When was crossword puzzles invented
And, as an editor pointed out in a note to publisher Arthur Hay Sulzberger, the crossword would provide readers something to occupy time during coming blackout days. So Sulzberger decided to institute a puzzle. But, he reasoned, if the Times was going to have a crossword, it was going to be the best crossword in the nation. Farrar, who started her career as crossword editor at the New York World, insisted on the highest-quality puzzles possible. While other publications might allow for wild-looking grids and play fast and loose in terms of clues, Farrar instituted regulations that have now become industry standards.
Most of these were architectural — grids cannot contain unchecked squares, for example, and grids must have rotational symmetry. But she also made sure that puzzles passed the Sunday Breakfast Test; that is, clues and answers would be appropriate for all ages. In England, the crossword contained more serious threats to civilization than potential lack of civility. Most suspiciously of all, British intelligence officials traced the suspect puzzles to a single source. Lots of the boys did, he said——they found interesting words and slotted them into the grid.

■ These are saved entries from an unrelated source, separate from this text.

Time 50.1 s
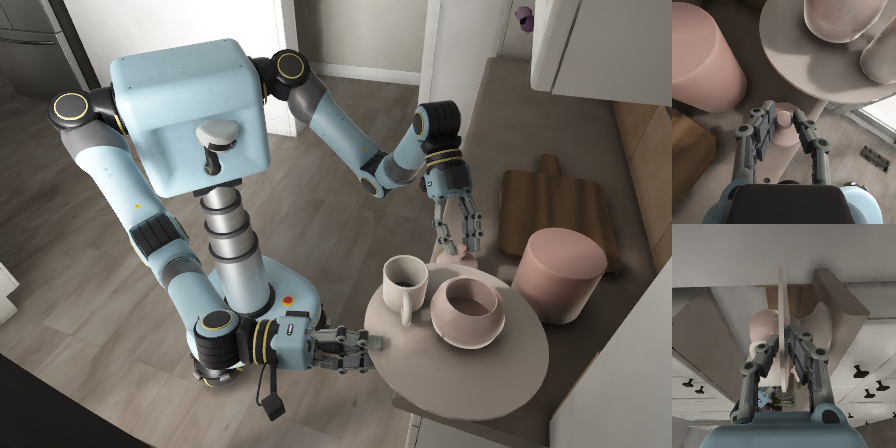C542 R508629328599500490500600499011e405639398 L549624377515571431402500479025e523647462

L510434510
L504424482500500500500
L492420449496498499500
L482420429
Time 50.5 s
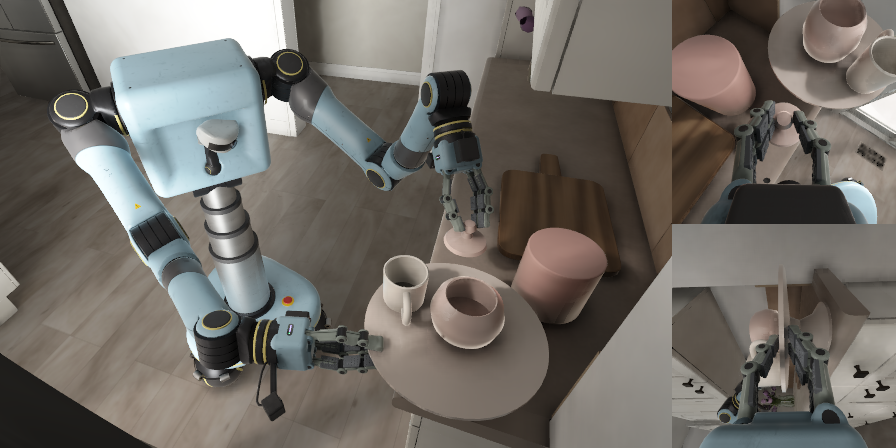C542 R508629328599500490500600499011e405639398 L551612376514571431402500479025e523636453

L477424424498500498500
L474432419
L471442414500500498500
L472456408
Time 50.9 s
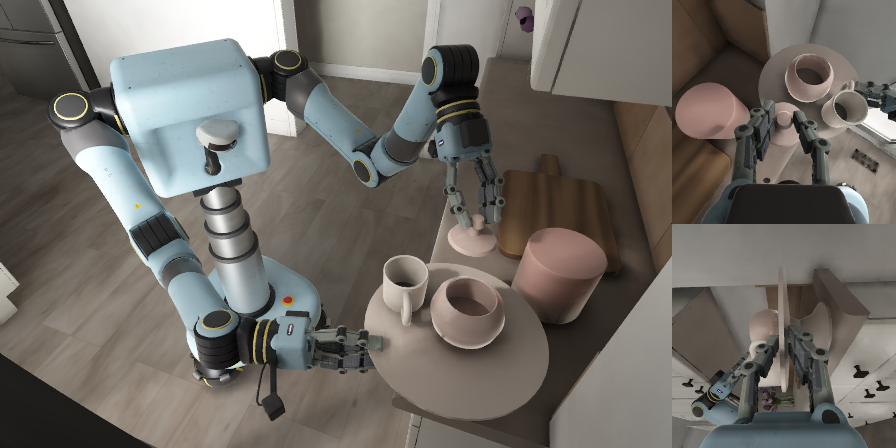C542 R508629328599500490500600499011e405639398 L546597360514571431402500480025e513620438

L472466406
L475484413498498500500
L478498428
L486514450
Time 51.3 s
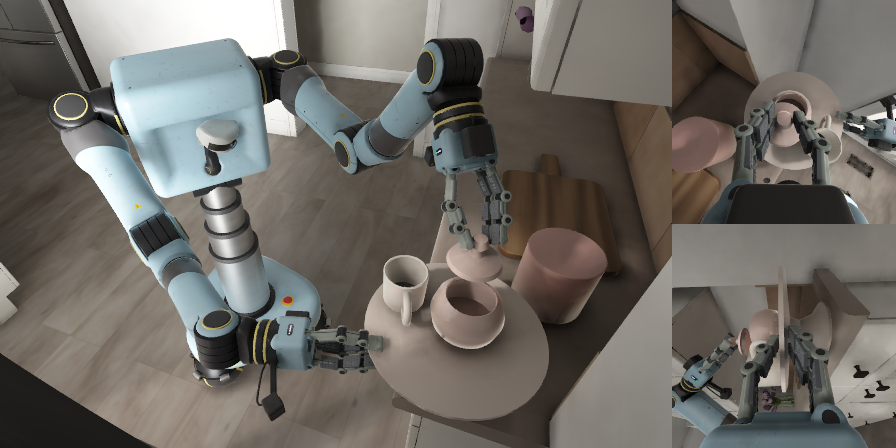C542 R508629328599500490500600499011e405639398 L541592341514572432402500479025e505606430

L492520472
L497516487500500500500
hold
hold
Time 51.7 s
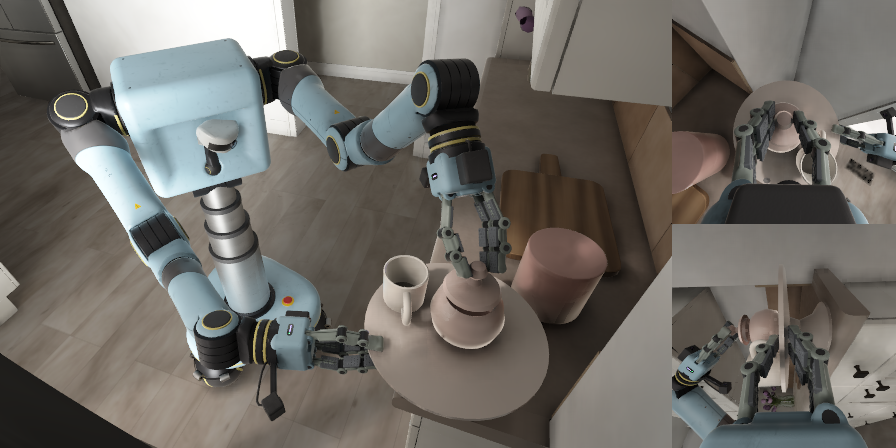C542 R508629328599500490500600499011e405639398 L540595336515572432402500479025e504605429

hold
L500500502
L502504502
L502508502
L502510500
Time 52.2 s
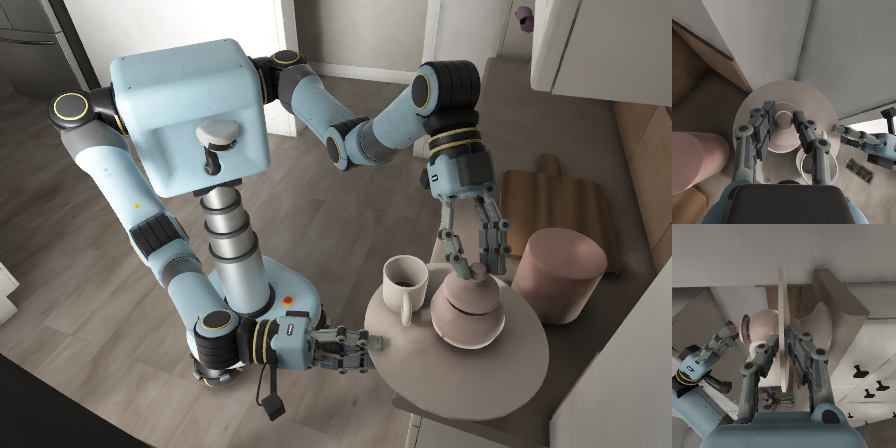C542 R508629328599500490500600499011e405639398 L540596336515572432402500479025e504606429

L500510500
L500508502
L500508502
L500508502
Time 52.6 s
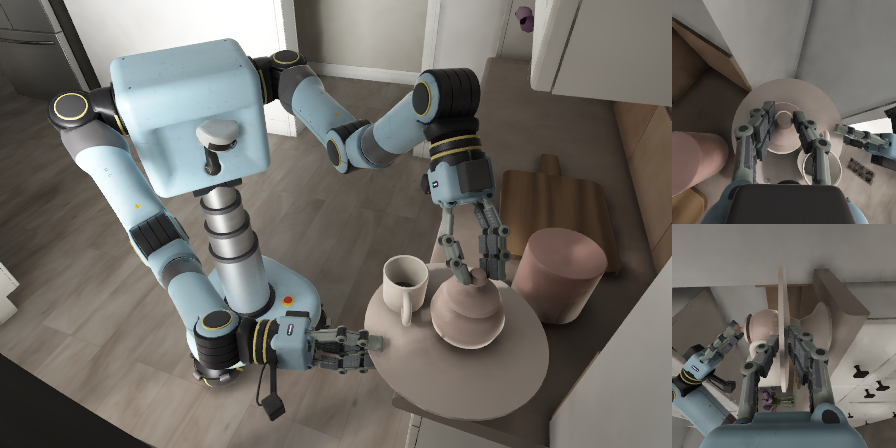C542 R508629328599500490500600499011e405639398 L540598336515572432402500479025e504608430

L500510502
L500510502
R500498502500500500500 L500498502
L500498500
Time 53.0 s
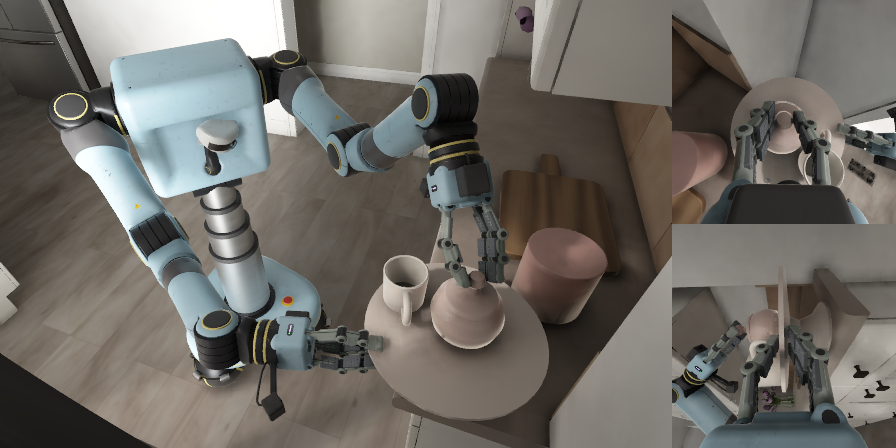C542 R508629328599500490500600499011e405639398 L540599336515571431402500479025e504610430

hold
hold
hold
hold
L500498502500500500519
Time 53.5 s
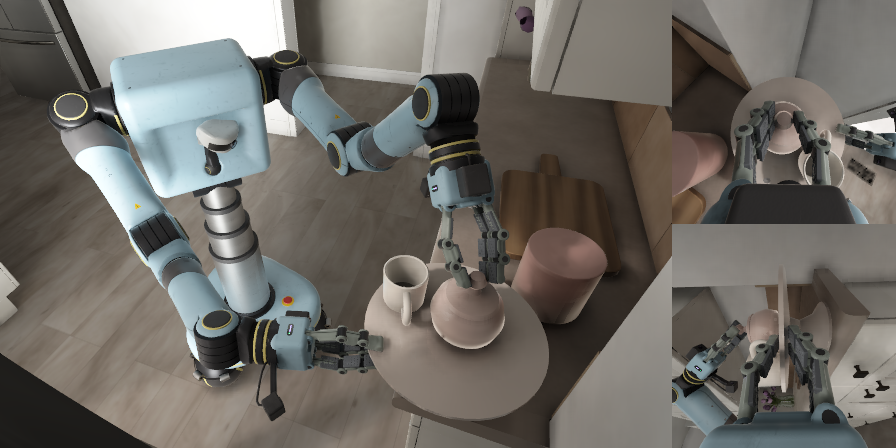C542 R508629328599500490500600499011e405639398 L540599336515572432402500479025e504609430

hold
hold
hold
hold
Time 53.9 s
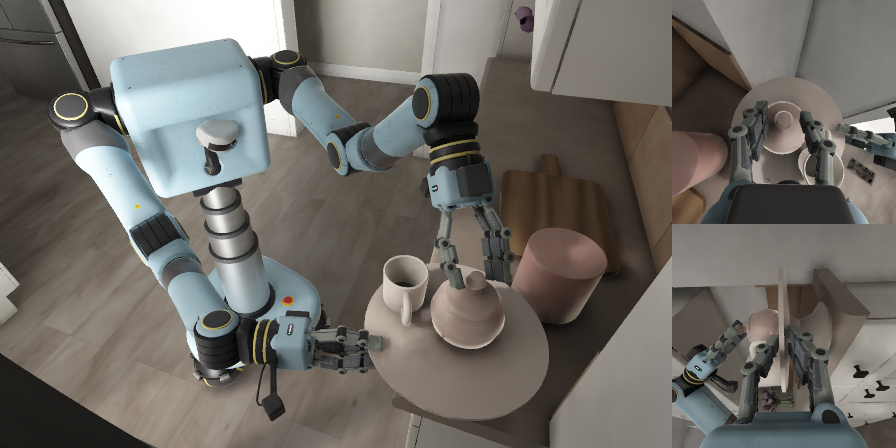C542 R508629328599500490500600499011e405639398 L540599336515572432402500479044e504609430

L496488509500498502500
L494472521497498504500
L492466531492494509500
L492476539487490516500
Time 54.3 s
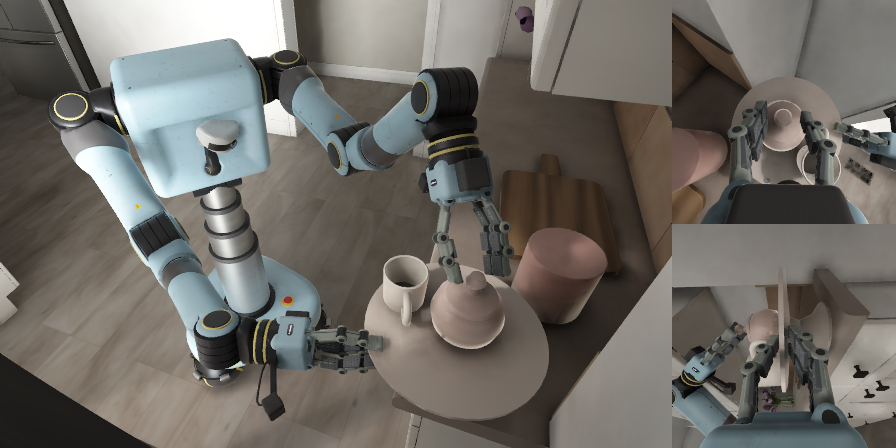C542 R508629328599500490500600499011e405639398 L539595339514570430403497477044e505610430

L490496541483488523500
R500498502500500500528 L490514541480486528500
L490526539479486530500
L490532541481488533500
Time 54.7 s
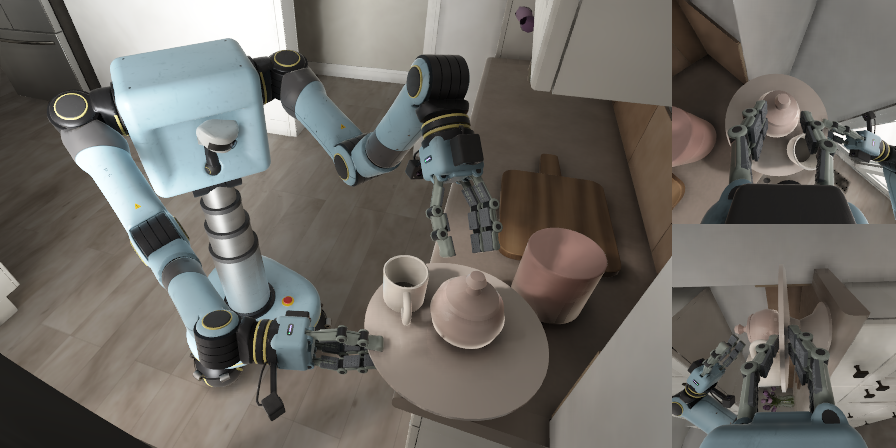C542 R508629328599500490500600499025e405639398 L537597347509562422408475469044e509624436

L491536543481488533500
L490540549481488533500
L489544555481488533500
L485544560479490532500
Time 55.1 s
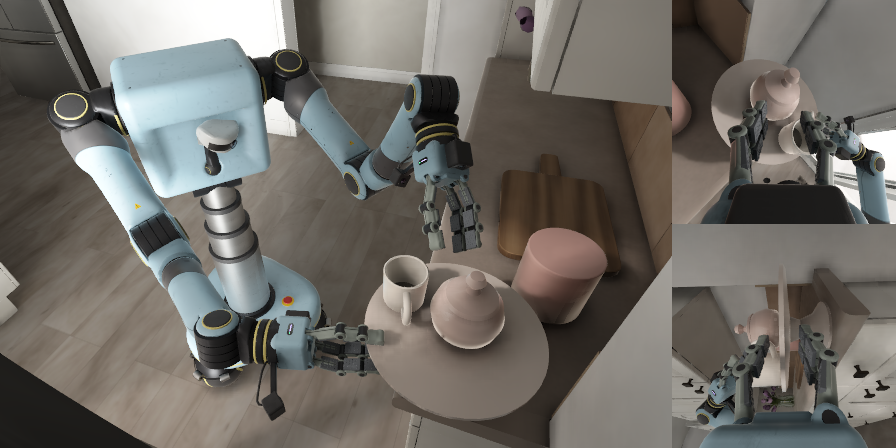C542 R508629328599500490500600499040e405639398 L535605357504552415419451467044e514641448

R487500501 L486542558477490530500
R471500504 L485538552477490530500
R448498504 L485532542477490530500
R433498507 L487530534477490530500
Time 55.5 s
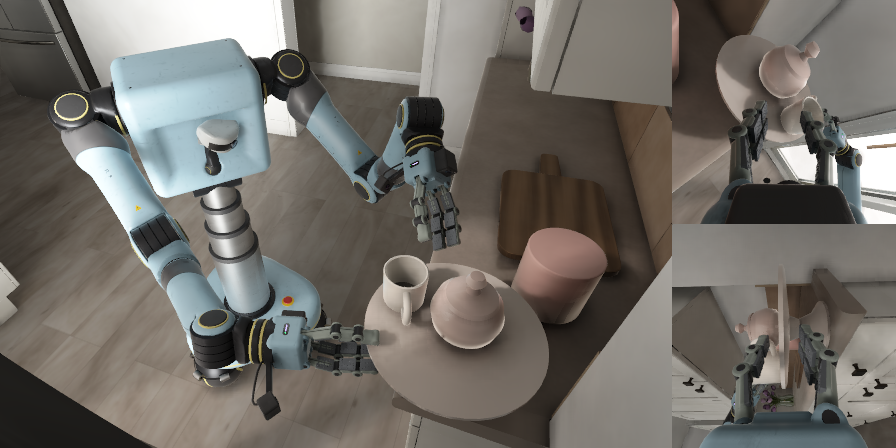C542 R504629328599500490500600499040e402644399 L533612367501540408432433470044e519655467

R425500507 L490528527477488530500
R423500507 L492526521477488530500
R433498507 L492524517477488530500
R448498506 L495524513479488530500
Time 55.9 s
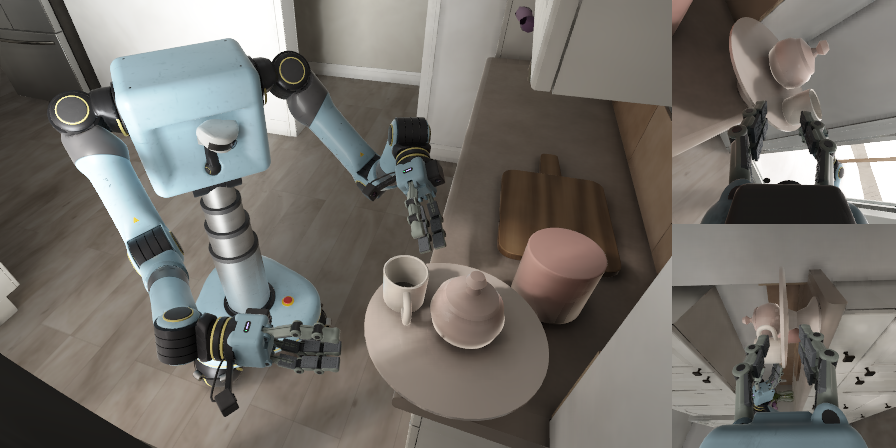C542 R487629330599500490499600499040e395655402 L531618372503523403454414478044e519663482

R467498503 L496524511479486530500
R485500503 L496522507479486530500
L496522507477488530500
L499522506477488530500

After the British intelligence came knocking at this door, Dawe had demanded to know where his students had gotten these words. A Liverpool native, Wynne had emigrated to the United States at age 19, but before he did he might have seen some rudimentary word-form puzzles, which were popular in late 19th-century England. Thus Arthur Wynne is credited as the inventor of what is arguably the first mobile game—the American-style crossword puzzle, notable for its intellectual challenge and definitional yet amusing clues.
In , Richard Simon and M. The first run sold out quickly and the company ran additional printings. Other changes, like outlawing two-letter words, came later. America had now tasted the satisfaction of creating order out of chaos, the Zen of making something from nothing. Solving crosswords could fairly be called a craze. Crosswords were now being published almost everywhere—except in the New York Times , the last major metropolitan newspaper to offer the puzzle.
A bird. A pigeon. Opposed to less. Part of your head. What this puzzle is. A river in Russia. An animal of prey. To govern. The close of a day. An aromatic plant. To elude. A fist. The plural of is. To agree with. To cultivate.